Он широко распахивал свои серые глаза, взгляд которых обычно удерживал между прикрытых век.
– Какое воспоминание?.. Наверняка желание повторить. Это естественно.
Тон его реплики меня покоробил, хотя она была сказана слишком сухо, чтобы я могла заподозрить его в фатовстве. Я смотрела на этого сдержанного человека, который отнюдь не казался напыщенным или испорченным продажной красотой. Я ставила ему в вину лишь маленькие изящные руки и ноги. Данная деталь для меня важна. Что касается его серых глаз и тёмных волос, они создают контраст, сильно волнующий нашу сестру, и мы охотно утверждаем, что это – признак страстной натуры.
Мужчина со страстной натурой соизволил прибавить несколько слов:
– Брал ли я их внезапно или после того, как они какое-то время томились ожиданием, – я был просто обязан бросать их, как только убеждался, что они будут причитать по мне, как погорельцы… Вот и всё.

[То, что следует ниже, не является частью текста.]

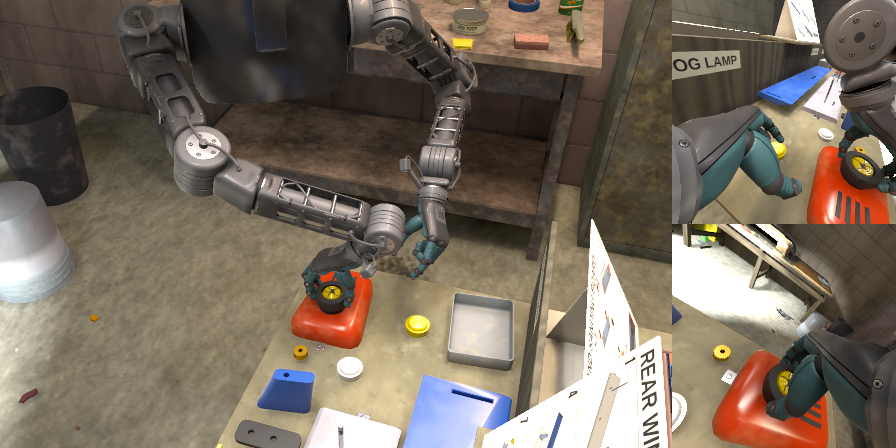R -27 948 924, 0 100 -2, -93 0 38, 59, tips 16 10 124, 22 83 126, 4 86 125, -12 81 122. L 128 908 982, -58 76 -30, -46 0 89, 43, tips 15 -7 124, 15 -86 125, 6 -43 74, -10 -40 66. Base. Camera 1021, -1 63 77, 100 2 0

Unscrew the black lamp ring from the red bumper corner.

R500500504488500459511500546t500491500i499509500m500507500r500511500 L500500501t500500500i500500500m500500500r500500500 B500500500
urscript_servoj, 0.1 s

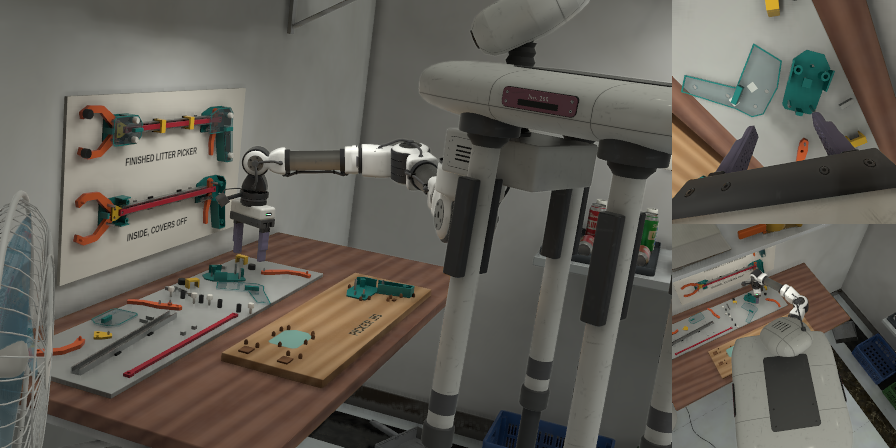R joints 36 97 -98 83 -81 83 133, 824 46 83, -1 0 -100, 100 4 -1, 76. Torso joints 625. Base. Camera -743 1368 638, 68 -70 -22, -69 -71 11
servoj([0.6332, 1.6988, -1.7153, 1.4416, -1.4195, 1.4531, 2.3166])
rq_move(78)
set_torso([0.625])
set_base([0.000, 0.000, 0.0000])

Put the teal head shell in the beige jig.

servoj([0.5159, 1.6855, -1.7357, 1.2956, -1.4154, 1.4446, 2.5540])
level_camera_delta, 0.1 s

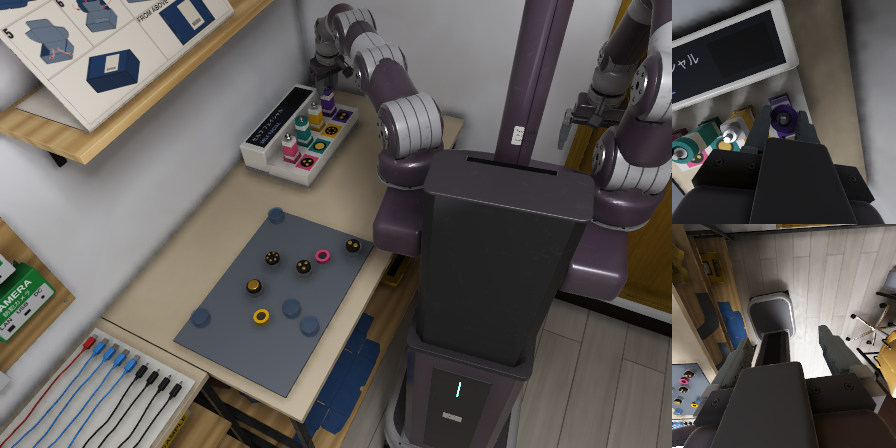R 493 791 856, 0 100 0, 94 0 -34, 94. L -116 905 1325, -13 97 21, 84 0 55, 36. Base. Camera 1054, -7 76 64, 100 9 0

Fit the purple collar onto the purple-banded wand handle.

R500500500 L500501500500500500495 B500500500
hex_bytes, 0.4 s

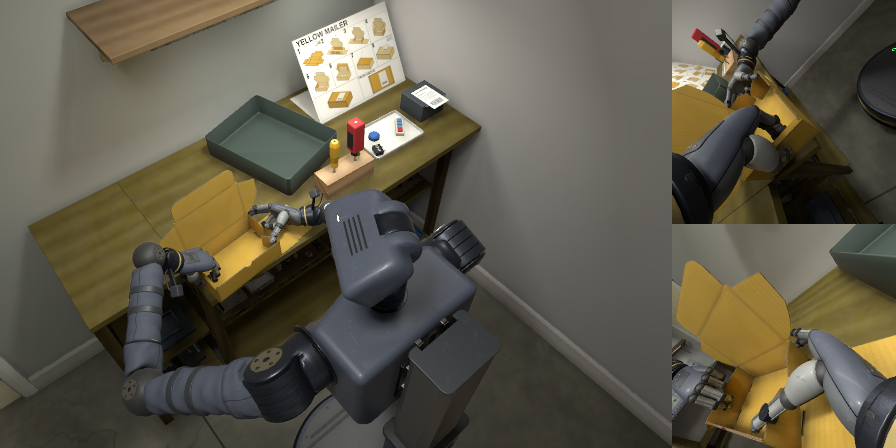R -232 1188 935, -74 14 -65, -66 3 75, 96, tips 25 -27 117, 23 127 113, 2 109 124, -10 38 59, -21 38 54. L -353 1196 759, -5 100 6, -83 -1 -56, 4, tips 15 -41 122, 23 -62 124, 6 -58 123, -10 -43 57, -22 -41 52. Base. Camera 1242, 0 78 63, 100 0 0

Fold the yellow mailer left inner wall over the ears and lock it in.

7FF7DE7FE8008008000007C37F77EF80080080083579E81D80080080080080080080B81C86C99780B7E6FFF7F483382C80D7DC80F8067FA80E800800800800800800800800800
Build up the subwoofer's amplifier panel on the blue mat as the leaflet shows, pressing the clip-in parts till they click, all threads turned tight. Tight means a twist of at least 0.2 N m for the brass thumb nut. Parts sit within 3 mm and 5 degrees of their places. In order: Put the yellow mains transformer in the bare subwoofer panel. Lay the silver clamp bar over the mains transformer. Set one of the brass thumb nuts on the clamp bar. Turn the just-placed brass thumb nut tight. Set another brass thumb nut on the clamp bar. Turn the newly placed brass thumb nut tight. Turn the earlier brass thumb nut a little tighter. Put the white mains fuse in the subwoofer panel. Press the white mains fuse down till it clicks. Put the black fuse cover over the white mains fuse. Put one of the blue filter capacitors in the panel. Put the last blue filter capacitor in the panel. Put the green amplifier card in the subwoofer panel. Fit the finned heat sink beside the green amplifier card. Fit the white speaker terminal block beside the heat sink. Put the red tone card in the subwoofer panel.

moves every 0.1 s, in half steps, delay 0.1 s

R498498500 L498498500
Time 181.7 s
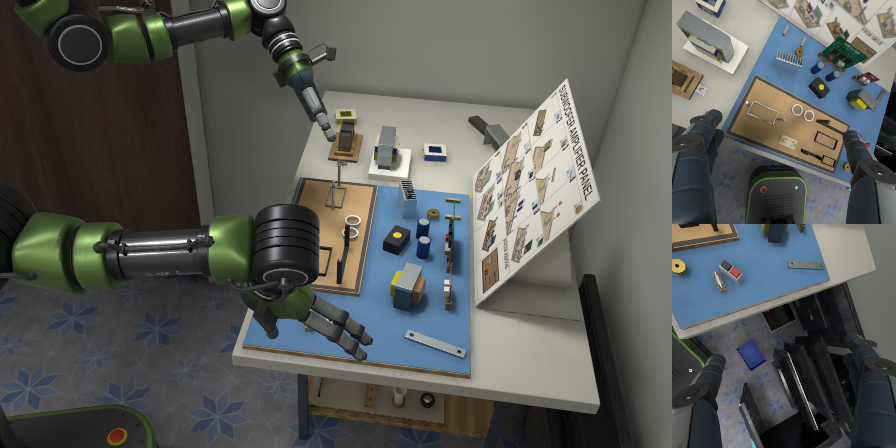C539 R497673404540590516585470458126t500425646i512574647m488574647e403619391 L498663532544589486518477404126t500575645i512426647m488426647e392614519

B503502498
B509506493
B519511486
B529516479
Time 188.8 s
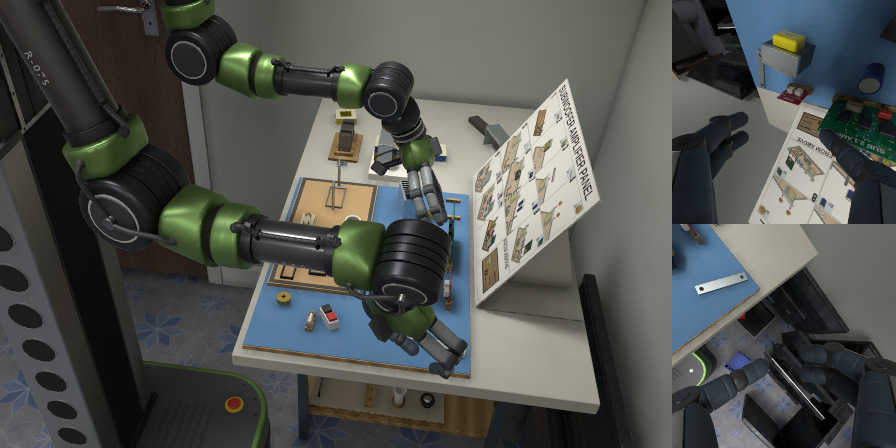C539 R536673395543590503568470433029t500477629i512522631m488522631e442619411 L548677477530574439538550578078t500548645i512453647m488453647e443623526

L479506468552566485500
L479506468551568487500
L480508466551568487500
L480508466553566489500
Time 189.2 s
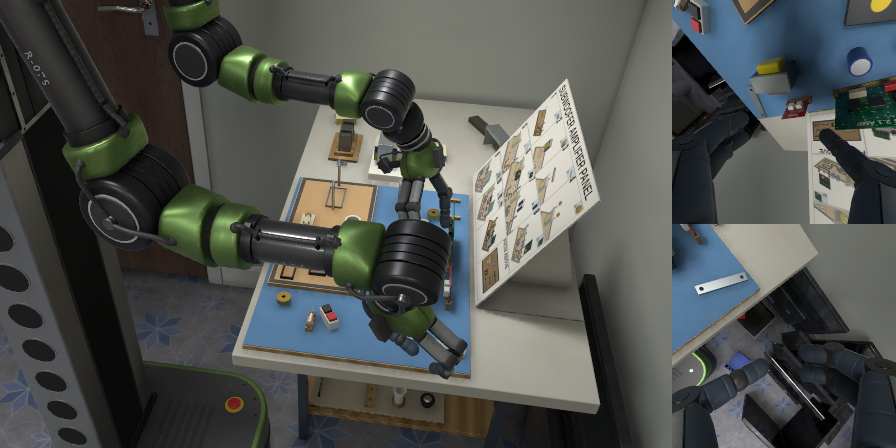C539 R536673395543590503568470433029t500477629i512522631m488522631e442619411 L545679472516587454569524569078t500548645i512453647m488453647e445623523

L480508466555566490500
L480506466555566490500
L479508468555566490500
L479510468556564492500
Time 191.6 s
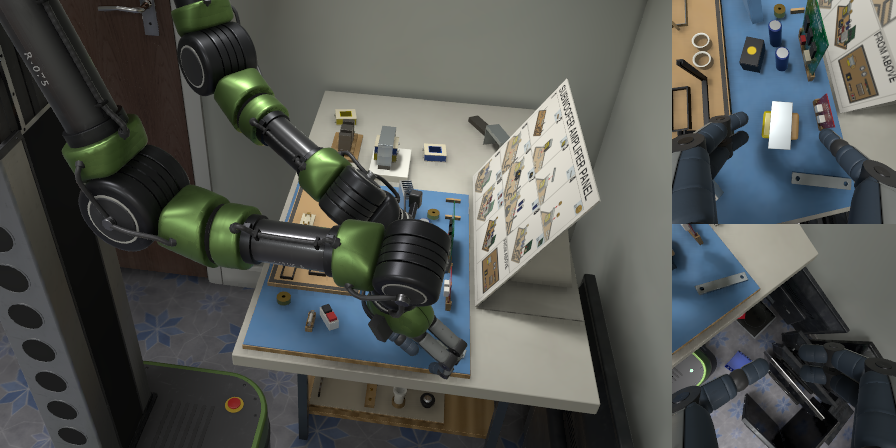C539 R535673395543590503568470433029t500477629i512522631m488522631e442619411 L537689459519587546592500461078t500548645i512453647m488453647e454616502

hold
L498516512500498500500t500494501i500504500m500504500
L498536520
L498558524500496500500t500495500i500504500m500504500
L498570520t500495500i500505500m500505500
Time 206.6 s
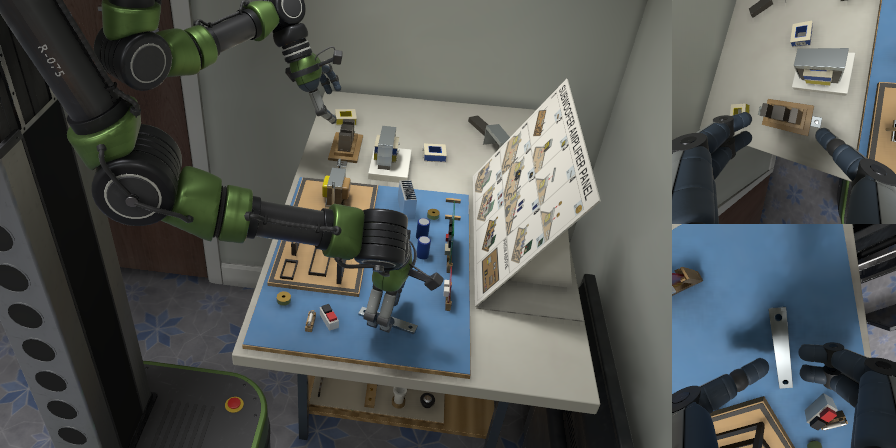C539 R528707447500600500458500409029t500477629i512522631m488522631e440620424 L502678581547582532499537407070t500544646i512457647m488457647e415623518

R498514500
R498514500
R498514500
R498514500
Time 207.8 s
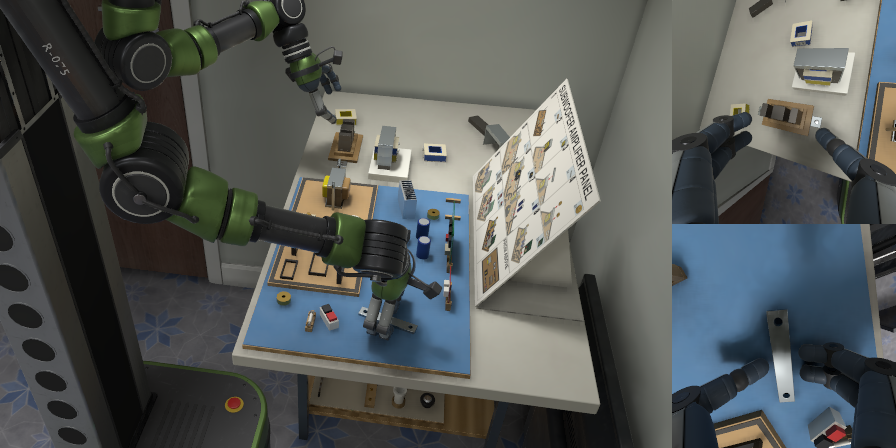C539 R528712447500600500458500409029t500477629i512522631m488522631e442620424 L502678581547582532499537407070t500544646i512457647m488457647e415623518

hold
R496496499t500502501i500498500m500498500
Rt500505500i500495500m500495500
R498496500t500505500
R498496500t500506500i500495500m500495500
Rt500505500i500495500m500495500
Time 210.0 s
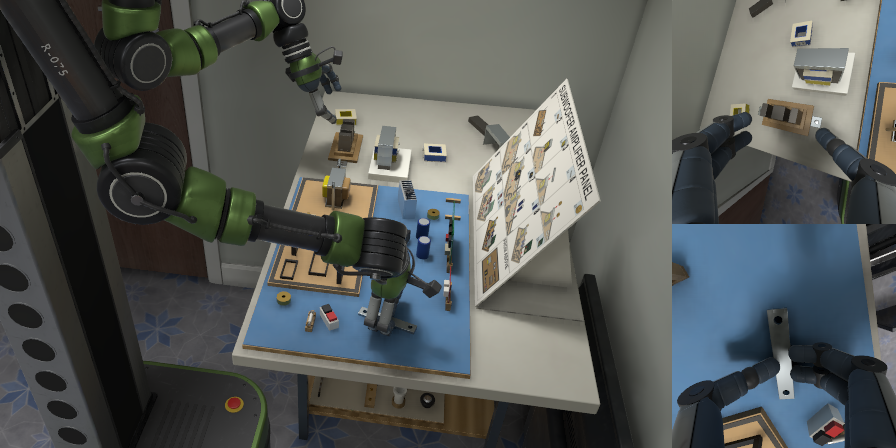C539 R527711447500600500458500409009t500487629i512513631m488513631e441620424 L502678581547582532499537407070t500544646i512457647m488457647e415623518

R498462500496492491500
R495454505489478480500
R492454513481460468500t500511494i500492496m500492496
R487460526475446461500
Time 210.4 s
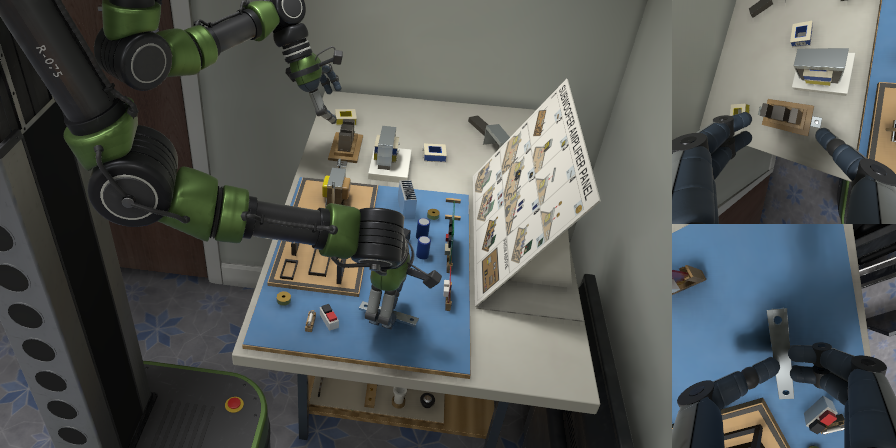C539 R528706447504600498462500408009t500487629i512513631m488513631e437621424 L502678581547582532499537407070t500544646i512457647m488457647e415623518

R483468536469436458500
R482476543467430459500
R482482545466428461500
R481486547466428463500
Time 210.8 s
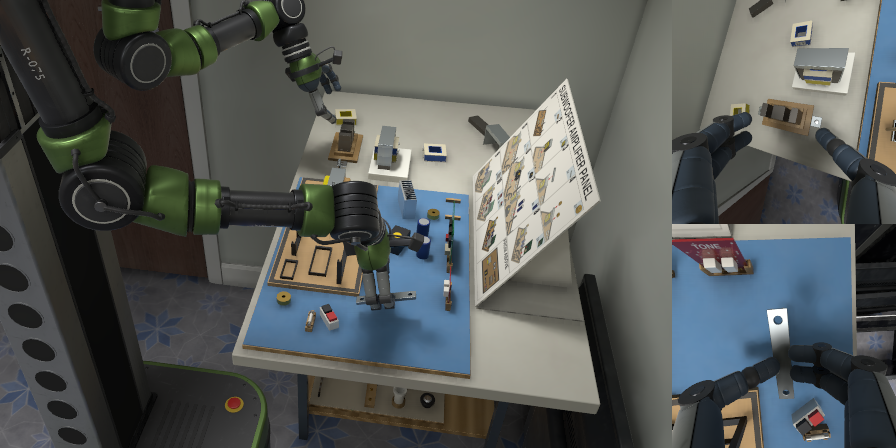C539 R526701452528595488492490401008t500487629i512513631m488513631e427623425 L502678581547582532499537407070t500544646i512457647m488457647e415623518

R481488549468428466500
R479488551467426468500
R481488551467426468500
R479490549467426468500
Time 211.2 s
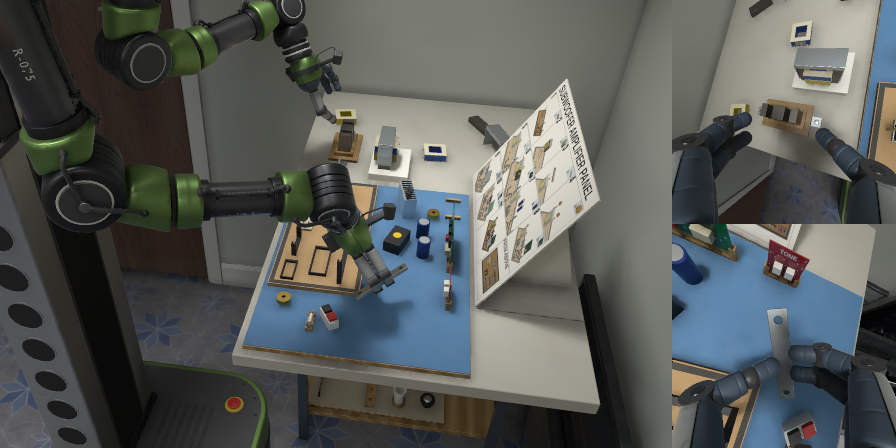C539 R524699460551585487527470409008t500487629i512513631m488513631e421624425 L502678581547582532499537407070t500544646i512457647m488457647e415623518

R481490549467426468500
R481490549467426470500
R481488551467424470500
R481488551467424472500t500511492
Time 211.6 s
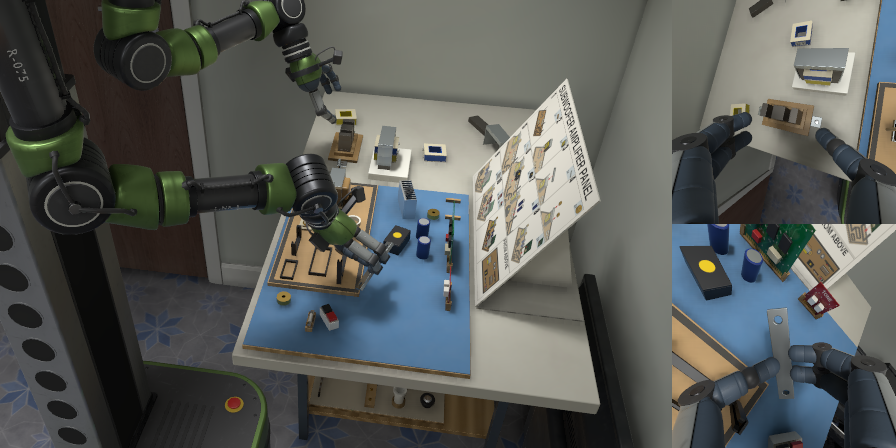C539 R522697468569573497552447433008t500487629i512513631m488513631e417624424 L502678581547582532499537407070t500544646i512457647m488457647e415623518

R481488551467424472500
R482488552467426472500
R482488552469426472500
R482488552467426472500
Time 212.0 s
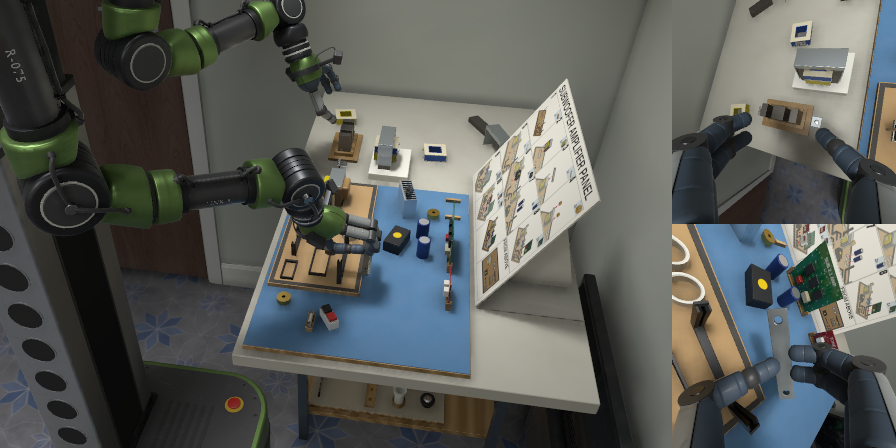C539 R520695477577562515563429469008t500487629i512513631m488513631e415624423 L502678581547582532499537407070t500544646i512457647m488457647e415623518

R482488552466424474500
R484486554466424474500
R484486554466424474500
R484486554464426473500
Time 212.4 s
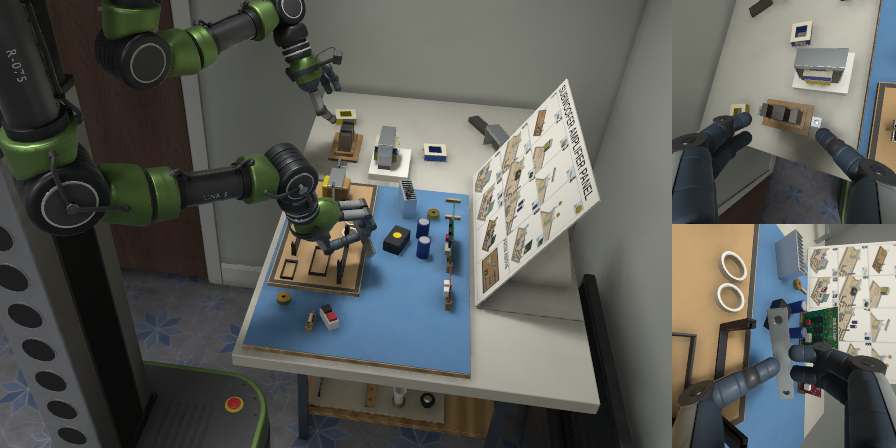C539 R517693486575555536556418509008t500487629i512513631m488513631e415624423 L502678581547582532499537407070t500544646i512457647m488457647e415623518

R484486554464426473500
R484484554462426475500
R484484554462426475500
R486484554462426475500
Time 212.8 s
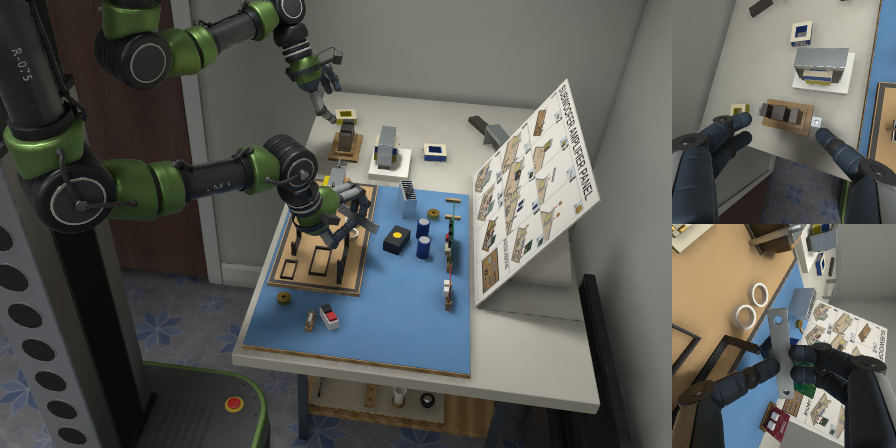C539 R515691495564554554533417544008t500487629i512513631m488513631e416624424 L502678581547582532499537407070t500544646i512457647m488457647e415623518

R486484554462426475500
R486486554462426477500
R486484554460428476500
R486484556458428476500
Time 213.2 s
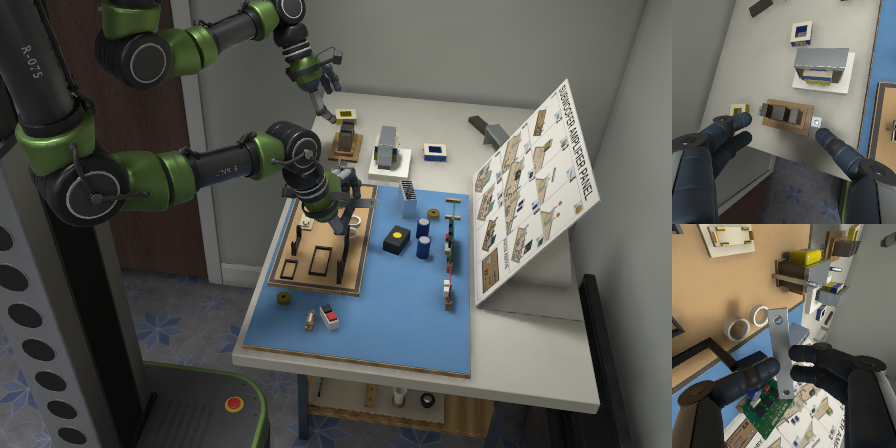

Я знаю, что каждое ремесло создаёт свою собственную ложь, свои собственные небылицы, и посему слушала «Дон Жуана» с недоверием.
– «Я был просто обязан…» Почему же обязан? Он снова обрёл свою твёрдость и заявил с видом человека, предрекающего происки луны или неизбежное нашествие гусениц.
– Вы ведь не хотите, чтобы я посвятил себя их блаженству, с тех пор как убедился в их верности? К тому же я не стал бы волокитой, если бы часто занимался любовью.
Я припоминаю, что этот урок был преподан мне между полуночью и двумя часами ночи в одном из тех сомнительных городов, где тьма становится студёной изнанкой солнца и ночь заставляет ощутить присутствие моря, а также его притягательную силу. Мы с Дамьеном попивали нежнейший разбавленный водой оранжад, гостиничный оранжад конца курортной поры, сидя под стеклянной крышей вестибюля.
После того как я показала на сцене свою пантомиму, Дамьен пришёл ко мне в уборную. «Я сибаритствую», – произнёс он кратко, употребив старомодное выражение. Он воздерживался от спиртного, «от которого появляется седина, только посмотрите», сказал он, склоняясь над чаркой, и показал мне немало серебряных нитей с алюминиевым отливом в своей тёмной шевелюре. Он пил осторожно, сжимая соломенную тростинку в своём прекрасно очерченном нестареющем рту, навевавшем мысли о нежности, сне и печально-ласковой тайне. «Зацелованный рот ничуть не увядает…»
Я часто думала об этом человеке, лишённом и остроумия, и живости, и обезоруживающей глупости, от которой сияют, проникаясь доверием, женщины. Лишь его назначение служило ему украшением. Сотни раз я внушала себе, что ничто в нём меня не смущает, и сотни раз признавала, что всё сводится к одному-единственному свойству, ясной и короткой чёрточке, к бесполезному дару искренности.
– Вы были просто обязаны их бросать, – повторила я. – Почему обязаны? Разве вы любите только победу? Или же, напротив, вовсе не дорожите этой победой?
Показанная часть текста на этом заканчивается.